If someone does not have experience with other adversities, they might act like a child would in a similar situation. People who have matured would have experienced the problem or something similar, and know exactly how to deal with it. Malala Yousafzai learned what she needed to do to deal with problems, just like Megan PhelpsRoper and Scout Finch. After Malala was shot, she realized that women needed better rights in her home country of Pakistan. Malala “was only 11 when she took on the Taliban, demanding that girls be given full access to school,”(Parade). nd main claim: Adversity is a positive part of a person’s life. Adversities always occur throughout a person’s life, and they are a positive input on people’s lives. Adversity actually creates the best runners, as a tribe in Africa uses special tactics to always win marathons. They go through an initiation that if they don’t endure they are labeled a coward. The adversity creates an “enormous social pressure placed on your ability to endure pain is actually great training for a sport like running where “pushing through pain” is so fundamental to success”(Warner).

Though it may seem like a negative experience at the time, it turns out to be beneficial in the long run. An example was that one of the runners from this tribe won a marathon while he had a gallbladder infection, which are extremely painful. He was able to make it through the marathon because he had experienced much more pain than what he was enduring right then back at home. Adversities are a positive input on a person’s life and they can use the experience from them for future problems. Adversities are positive in To Kill a Mockingbird, as well.

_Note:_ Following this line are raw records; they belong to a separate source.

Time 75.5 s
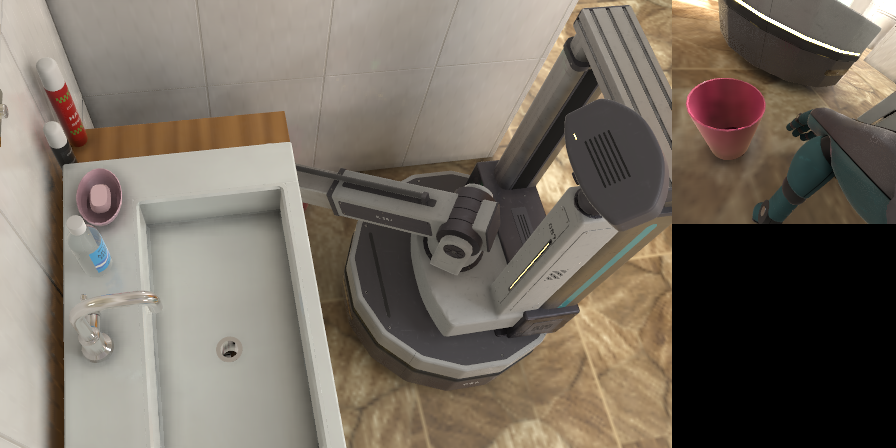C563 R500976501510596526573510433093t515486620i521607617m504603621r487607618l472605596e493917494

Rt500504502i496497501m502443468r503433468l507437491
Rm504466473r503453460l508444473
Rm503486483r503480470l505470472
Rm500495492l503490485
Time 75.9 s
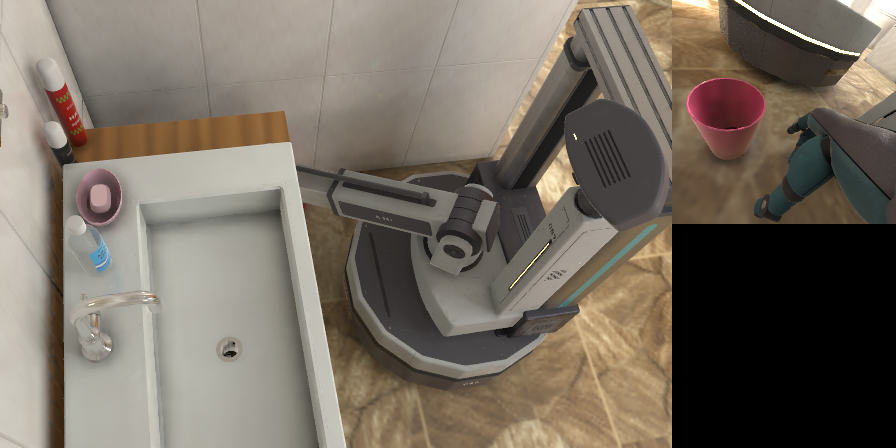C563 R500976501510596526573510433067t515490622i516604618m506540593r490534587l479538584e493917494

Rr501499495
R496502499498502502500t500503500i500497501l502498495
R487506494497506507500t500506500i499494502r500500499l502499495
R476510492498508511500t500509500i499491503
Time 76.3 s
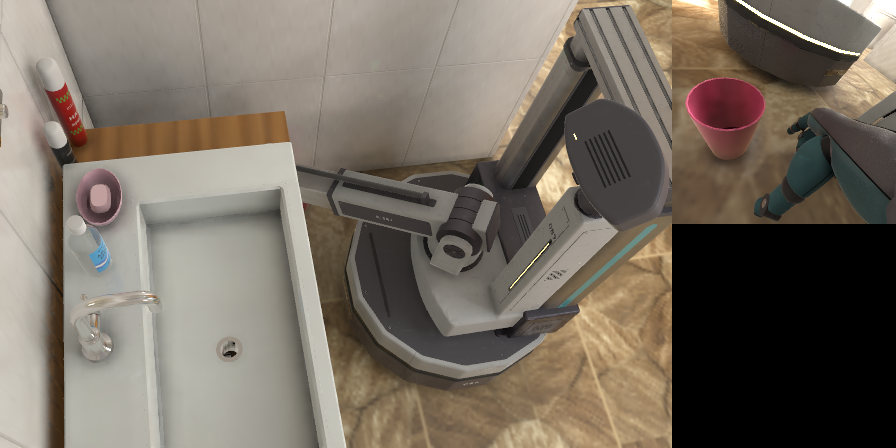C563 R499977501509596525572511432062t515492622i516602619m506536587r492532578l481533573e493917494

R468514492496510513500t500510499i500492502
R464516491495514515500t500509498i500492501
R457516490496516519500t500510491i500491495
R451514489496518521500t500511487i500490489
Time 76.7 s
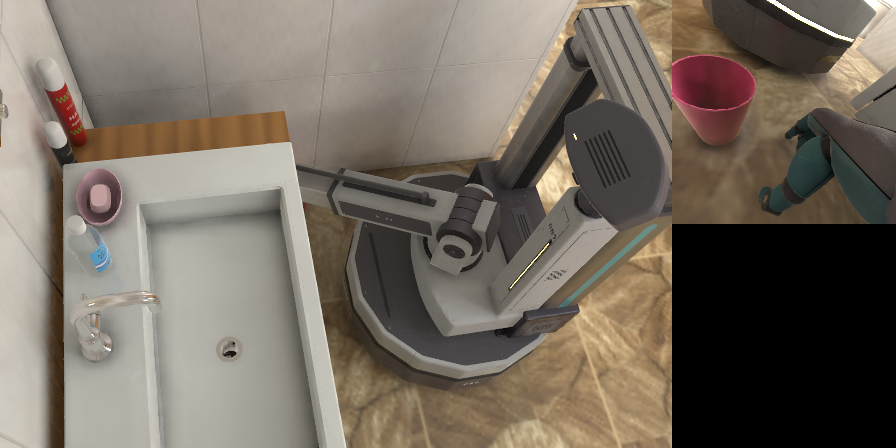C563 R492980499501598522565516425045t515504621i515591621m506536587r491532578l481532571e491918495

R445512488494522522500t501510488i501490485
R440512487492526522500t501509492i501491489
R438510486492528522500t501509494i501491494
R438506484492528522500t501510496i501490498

Since Scout learned about how to treat people, it helped her come of age successfully. As said in the famous quote from To Kill a Mockingbird about crawling into someone else’s skin a walking around in it, Atticus tells Scout an important lesson about how to see the world maturely. The lesson Atticus taught her, helped her think more maturely about Tom Robinson’s situation, and to not have prejudice. Her struggle with Walter Cunningham helped her learn a lesson that she used later, and helped her come-of-age. Adversity was a positive impact on Scout Finch’s life.

Conclusion: Next time that someone is experiencing an adversity, they should not only see the bad, they should look at the good as well. Adversities help shape people into who they are and how they act. Though the situation may seem bad at the time, it most definitely helps the person out in the long run. Things like adversities cause people to be more resilient, more intelligible, and stronger mentally and sometimes physically. Adversities work beneficially toward a person, and people should stop thinking of them as only negative.